For herds using AI, the success or failure of the breeding season is at least somewhat in your own hands. The farmer is in full control of both heat detection and the timing of AI.

As the season progresses, you will know if you are hitting the targets set out for the herd at the outset. If targets are not being met, you can intervene quite quickly to rectify the situation.

However, for herds not using AI, you have outsourced these important jobs to the stock bull. Unfortunately, his record keeping is not always up to scratch.

One in four bulls will be sub-fertile at some point in their lifetime. If this happens to your bull during this breeding season, when are you going to find out? If the answer is scanning time, then it is going to be a costly experience.

Keeping records

Timing is everything – the sooner you realise there is a problem, the sooner you can fix it.

Every day you herd cattle and see a cow bulling you should mark it in the calendar on your phone. Then if you see that cow bulling again, you will know that there is something up.

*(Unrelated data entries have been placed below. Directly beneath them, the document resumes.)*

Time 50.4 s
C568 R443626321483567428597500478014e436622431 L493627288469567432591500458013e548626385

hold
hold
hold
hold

Many farms have an extended calving spread due to a problem with a bull at some point.

Tightening the spread

There are many benefits to a tighter calving period – less time spent in the calving shed, a more even batch of calves to sell and less bullying in the group, to name just a few.

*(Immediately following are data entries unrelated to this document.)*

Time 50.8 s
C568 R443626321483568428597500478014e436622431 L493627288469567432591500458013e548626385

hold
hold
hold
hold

This is not something that you will fix in one year. Assess where your herd is at the moment and try to reduce this by a week to 10 days for next year.

If you are at 15 weeks this year, aim to have it at 12 weeks in two years and perhaps nine weeks in five years.

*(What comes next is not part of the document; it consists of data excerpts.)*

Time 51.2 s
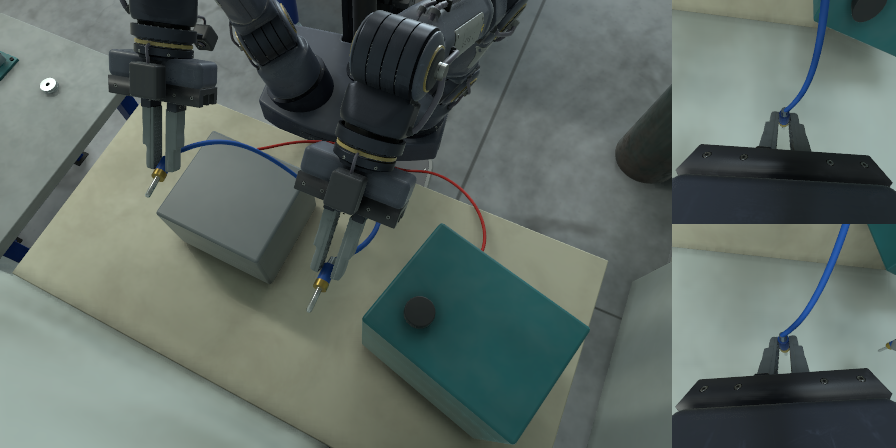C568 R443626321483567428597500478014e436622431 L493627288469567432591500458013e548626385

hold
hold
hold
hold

Obviously, there are many factors that affect how soon a cow will come bulling post-calving.

Calving ease is a big one. Cows that have a harder calving will be slower to come back bulling. Nutrition is another – cows need to be on a rising plane of nutrition between calving and the onset of breeding.

When breeding heifers, give them just six weeks with the bull – in this way you are constantly selecting for the most fertile animals in the herd. Over a five-year period you will make serious improvements in your herd fertility.